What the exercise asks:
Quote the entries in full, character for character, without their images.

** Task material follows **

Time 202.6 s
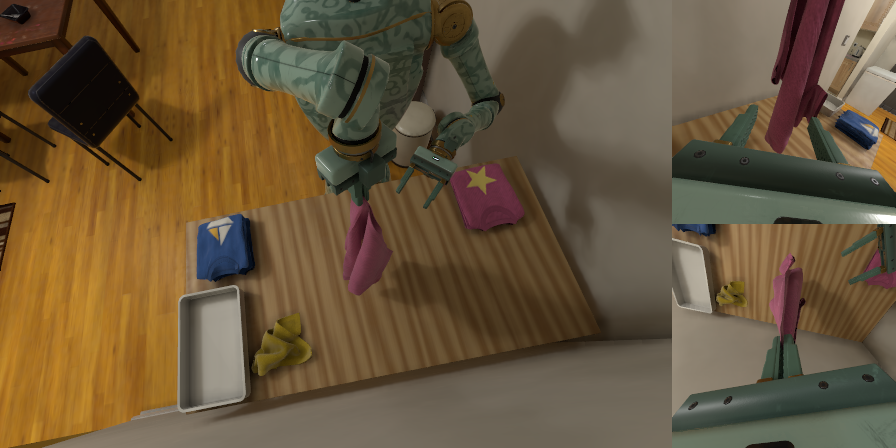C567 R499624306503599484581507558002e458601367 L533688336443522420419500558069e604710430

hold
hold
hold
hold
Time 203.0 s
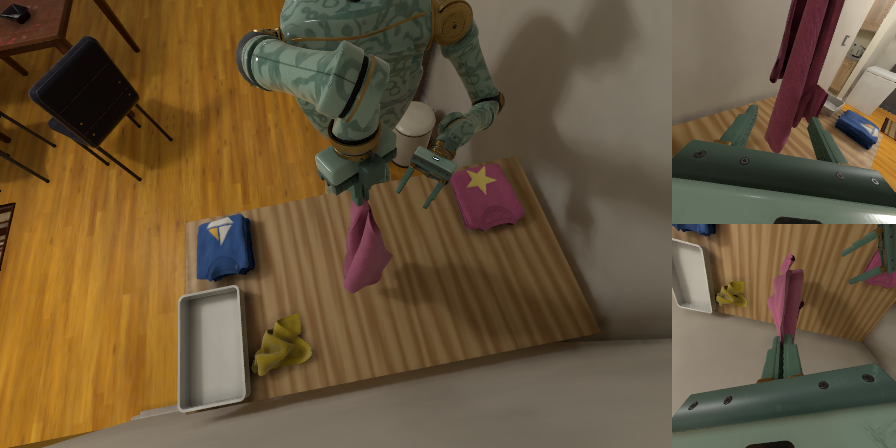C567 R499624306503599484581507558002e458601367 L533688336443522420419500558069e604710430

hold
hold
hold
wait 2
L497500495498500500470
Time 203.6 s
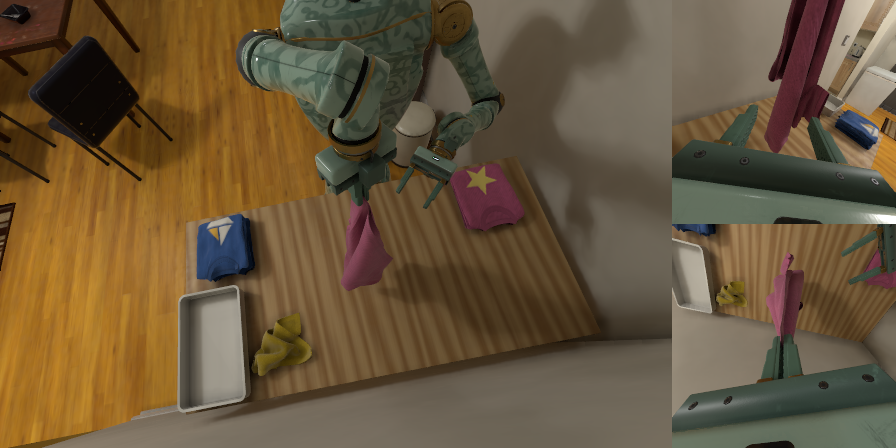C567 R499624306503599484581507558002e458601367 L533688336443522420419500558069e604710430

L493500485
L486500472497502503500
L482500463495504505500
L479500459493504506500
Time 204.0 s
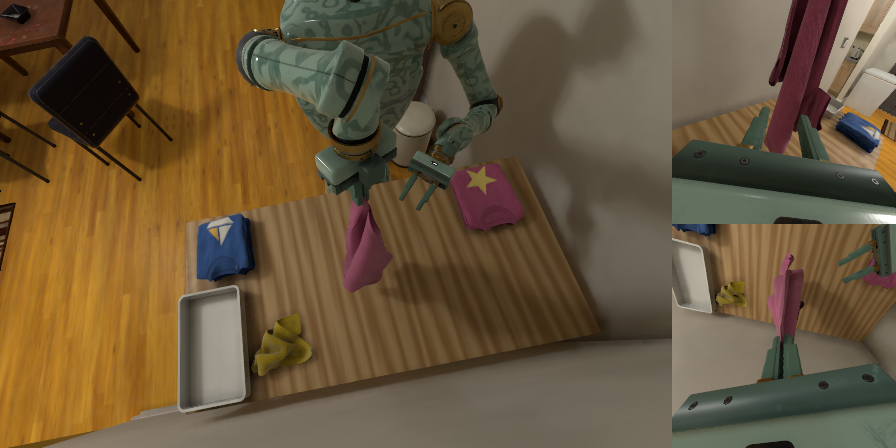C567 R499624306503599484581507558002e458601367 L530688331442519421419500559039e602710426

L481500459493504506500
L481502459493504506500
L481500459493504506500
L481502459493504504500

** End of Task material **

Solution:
Time 202.6 s
C567 R499624306503599484581507558002e458601367 L533688336443522420419500558069e604710430

hold
hold
hold
hold
Time 203.0 s
C567 R499624306503599484581507558002e458601367 L533688336443522420419500558069e604710430

hold
hold
hold
wait 2
L497500495498500500470
Time 203.6 s
C567 R499624306503599484581507558002e458601367 L533688336443522420419500558069e604710430

L493500485
L486500472497502503500
L482500463495504505500
L479500459493504506500
Time 204.0 s
C567 R499624306503599484581507558002e458601367 L530688331442519421419500559039e602710426

L481500459493504506500
L481502459493504506500
L481500459493504506500
L481502459493504504500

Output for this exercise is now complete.